Peabody — a pre-eminent housing association, the establishment of which was first announced in a letter to The Times in 1862 — is showing what can be achieved, at least in the capital. It is leading a £1.5 billion redevelopment of Thamesmead, perhaps best known as the dystopian set for A Clockwork Orange, and plans to create up to 20,000 new homes in an area that was once a dumping ground for problem families. It might not have been possible without the arrival of Crossrail in Abbey Wood next door, but the amount of attention being paid to enhancing employment, social and leisure opportunities is cheering. Stephen Howlett, the outgoing chief executive, says bluntly that “good architecture costs the same as bad architecture” and he has an impressive track record of commissioning exceptional buildings: another development, Darbishire Place in Whitechapel, east London, has large balconies and windows overlooking a public courtyard; living there was described by one resident as “like winning the lottery”.
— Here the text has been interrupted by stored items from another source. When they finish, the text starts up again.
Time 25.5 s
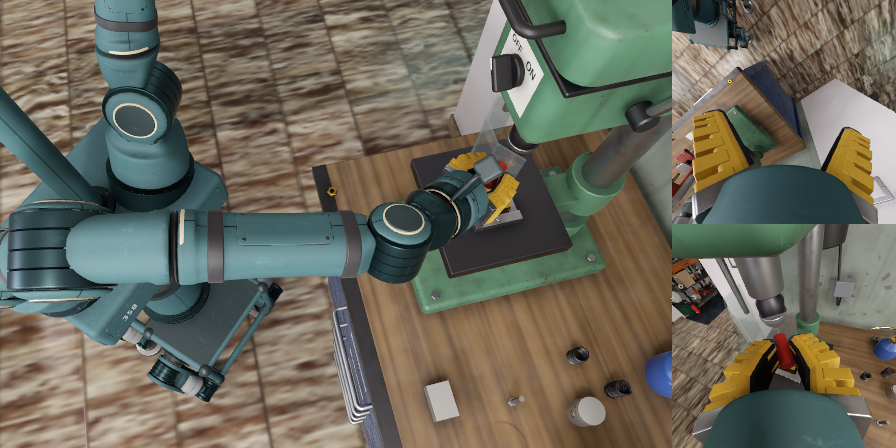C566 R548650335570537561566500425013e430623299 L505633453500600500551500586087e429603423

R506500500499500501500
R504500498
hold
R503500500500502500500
The firm Peabody has picked for the Thamesmead masterplan, Proctor & Matthews, has an enviable record of creating new places that people actually want to live in. It has won plaudits, in particular, for its Abode scheme at Great Kneighton, outside Cambridge. What sets this project apart from the typical “volume housing” commuter estate is the sheer range of properties included. From the Cambridge side, terraces and apartments shade into mews homes, then spaced-out detached houses, as the development “erodes” into the countryside, while a palette of brick and dark wood provides unity and character. It has already become an elegant new community and will ultimately provide 2,300 new homes, 40 per cent of them affordable (meaning they’re within reach of families on average salaries), alongside schools, healthcare facilities, shops and transport.
Dispiritingly, in a recent interview with The Times, Amanda Levete, the world’s foremost female designer, claimed that only 10 per cent of architects are any good — yet Proctor & Matthews is hardly alone. St Chad’s in Thurrock, by Bell Phillips, is about as far from the traditional idea of council housing as it is possible to get, with its private gardens, wide avenues and carefully considered vistas of the Port of Tilbury. And this was accomplished despite the fact that a lorry park on the site would have proved more valuable.
Meanwhile, Mikhail Riches is engaged in building an innovative and dense eco-settlement of 105 ultra-low energy houses on the edge of Norwich which will recreate an almost 19th-century streetscape of brick terraces, drawing heavily on the local character and regenerating an area heavily scarred by substandard 20th-century planning. Similarly, Dujardin Mews in north London, by Karakusevic Carson, provides a modern take on the traditional terrace and represents the first new social housing to be built in Enfield for 40 years. It will help replace the “streets in the sky” beloved of modernists with mere streets, proving, once and for all, one hopes, that simple is usually best when it comes to housing.
Up and down the country, firms are applying their problem-crunching abilities to small but skilful schemes, usually of a few hundred houses. A drop in the ocean? Perhaps. But we need this sort of worthy, human-sized architecture more than ever: we also need to demand it. In many ways, we get the architecture we deserve. If we have an easy tolerance of foreign money, if we don’t concern ourselves with the struggles of younger or older generations, if we see property just as a place to park money or stack the poor, then we must continue in the same vein. Mediocre piled on sloppy — if we’re lucky. But it is not consequence-free: bleak and cramped spaces have a lasting and limiting effect, on families and children especially. And sometimes bad housing kills.